Arrivés à Jacqueville, la réalité s’est révélée brutale. Ces jeunes ont été transformés en esclaves modernes : Les garçons envoyés en haute mer dans des conditions extrêmement dangereuses. Les filles contraintes de passer leurs nuits à fumer du poisson jusqu’au petit matin.
Pas de repos. Pas de salaire. Seulement des violences, des humiliations et la peur.
Le plus douloureux reste la présence de mineurs parmi les victimes. Des enfants qui auraient dû être à l’école, entourés de leurs familles, et non livrés à des trafiquants sans scrupules dans un pays étranger. Cette affaire illustre la vulnérabilité des jeunes face aux réseaux de trafic humain.
Aujourd’hui, beaucoup de jeunes grandissent avec l’idée que la réussite se trouve forcément ailleurs. Les réseaux sociaux, en exhibant voitures, argent et voyages, alimentent cette illusion. Mais derrière ces images se cachent souvent des souffrances invisibles : travaux forcés, prostitution, escroqueries, disparitions ou même la mort loin des familles.
Cette affaire doit servir d’alerte : Tout ce qui est promis à l’étranger n’est pas réel. Certains recruteurs exploitent la pauvreté et le désespoir pour piéger les jeunes. Aucun parent ne devrait laisser un enfant partir vers l’inconnu sur de simples promesses.

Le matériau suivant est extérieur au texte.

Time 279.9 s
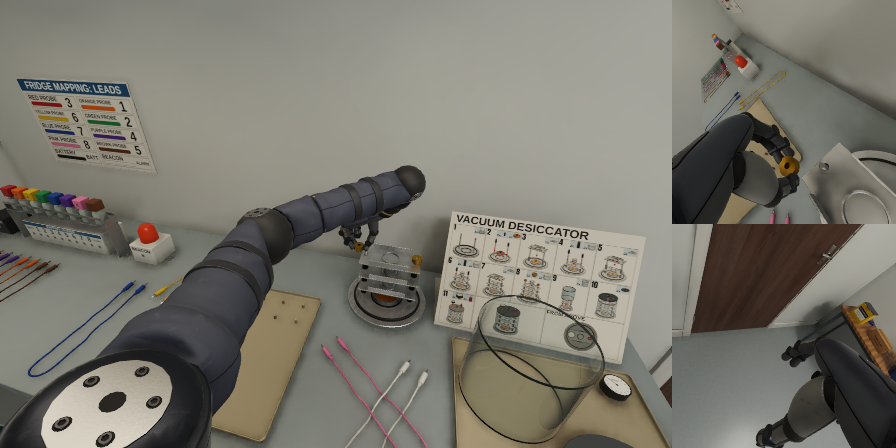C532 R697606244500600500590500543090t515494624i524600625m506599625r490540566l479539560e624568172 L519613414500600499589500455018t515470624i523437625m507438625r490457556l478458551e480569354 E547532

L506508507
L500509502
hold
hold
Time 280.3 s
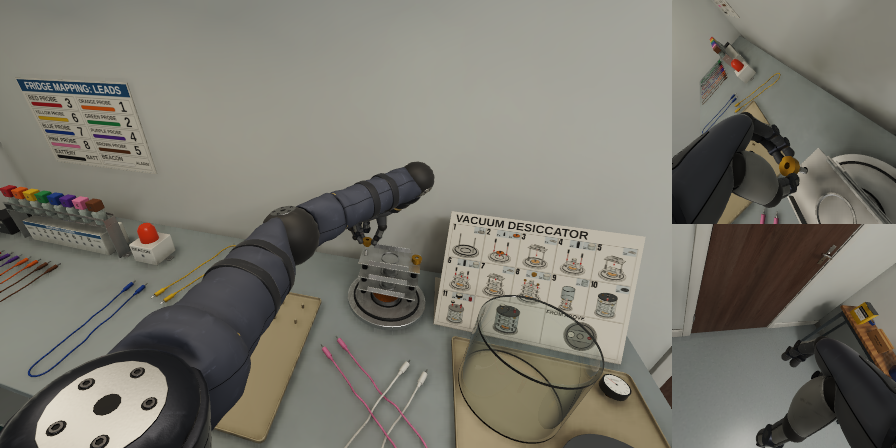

La réussite ne commence pas forcément par l’exil. Elle peut et doit se construire dans la dignité, la liberté et la sécurité. Le drame de Jacqueville rappelle l’urgence de sensibiliser la jeunesse, de renforcer la lutte contre les trafics humains et de créer des opportunités locales pour que l’espoir ne se transforme plus en cauchemar.